On Power by William Shakespeare

Penguin, £4.99

No 65 in Penguin’s Great Ideas series, which covers all kinds of thinkers and their works, from Karl Marx’s Revolution and War to Robert Louis Stevenson’s An Apology for Idlers, is this slim and stylish-looking paperback comprising short excerpts about power from Shakespearean plays and sonnets. Neatly divided into power in government, in the family, in violence and in love, Rosencrantz from Hamlet, Miranda and Prospero from The Tempest, Brutus from Julius Caesar and Valentine from The Two Gentlemen of Verona all make a welcome appearance.


Theory & Miscellaneous

Secrets From the Casting Couch by Nancy Bishop

Methuen, £12.99

Want to work in film and on TV as well as stage? In this marvellously comprehensive and pro-active book, Emmy-award nominated casting director Nancy Bishop examines the most effective way to get the role you want. A large chunk of the book deals with marketing yourself so that you get invited to an audition in the first place. Bishop, who has worked with Jackie Chan and George Lucas, outlines examples of actor archetypes to play around with and gives simple recommendations for getting the best headshot to send to potential agents. She also suggests what you should and should not say on a show reel. Hundreds of questions are answered in this clearly laid-out guide: from whether an actor should go to university to what a manager really does. A great tricks-of-the-trade book.

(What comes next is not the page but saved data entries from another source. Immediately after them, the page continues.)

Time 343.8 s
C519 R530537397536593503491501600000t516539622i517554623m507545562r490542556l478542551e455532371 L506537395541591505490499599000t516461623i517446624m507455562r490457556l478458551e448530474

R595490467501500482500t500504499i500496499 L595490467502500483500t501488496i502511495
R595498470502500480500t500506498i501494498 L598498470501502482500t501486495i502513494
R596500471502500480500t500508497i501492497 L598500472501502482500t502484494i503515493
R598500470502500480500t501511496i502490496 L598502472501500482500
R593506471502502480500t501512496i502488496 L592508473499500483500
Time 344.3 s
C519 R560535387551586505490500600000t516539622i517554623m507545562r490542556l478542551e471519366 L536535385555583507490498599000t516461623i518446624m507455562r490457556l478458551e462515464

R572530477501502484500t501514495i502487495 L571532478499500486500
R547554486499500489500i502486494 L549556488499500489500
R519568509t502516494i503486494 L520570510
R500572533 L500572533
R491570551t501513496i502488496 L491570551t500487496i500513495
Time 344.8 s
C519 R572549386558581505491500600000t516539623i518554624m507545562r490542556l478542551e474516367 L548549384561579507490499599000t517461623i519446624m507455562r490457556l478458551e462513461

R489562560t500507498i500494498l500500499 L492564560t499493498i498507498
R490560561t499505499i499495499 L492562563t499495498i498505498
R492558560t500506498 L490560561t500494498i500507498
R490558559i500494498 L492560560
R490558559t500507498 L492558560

Theatremonkey: A Guide to London’s West End

Red Squirrel, £9.99

What if seating plans were colour coded not according to price, but according to how good or bad the seats actually were? Would all the seats be confirmed as value for money? Would you compromise an obstructed view for the sake of an extra pound? Could you save a whole heap more by going for a cheaper seat without sacrificing legroom? This catalogue-like guide to more than 50 London theatres consists of seating plans accompanied by helpfully detailed notes about the quality of the seats. At last, no more neck ache from looking up at the stage. No more eyestrain from staring through a pillar. No more stiff legs from being cramped. Based on the popular and independent Theatremonkey.com website, Steve Rich, its creator, has aggregated readers’ comments and checked out all you need to know to take the stress out of booking. He can’t guarantee what the performance will be like, but you’re guaranteed to find this guide, due out on 2 November, indispensable.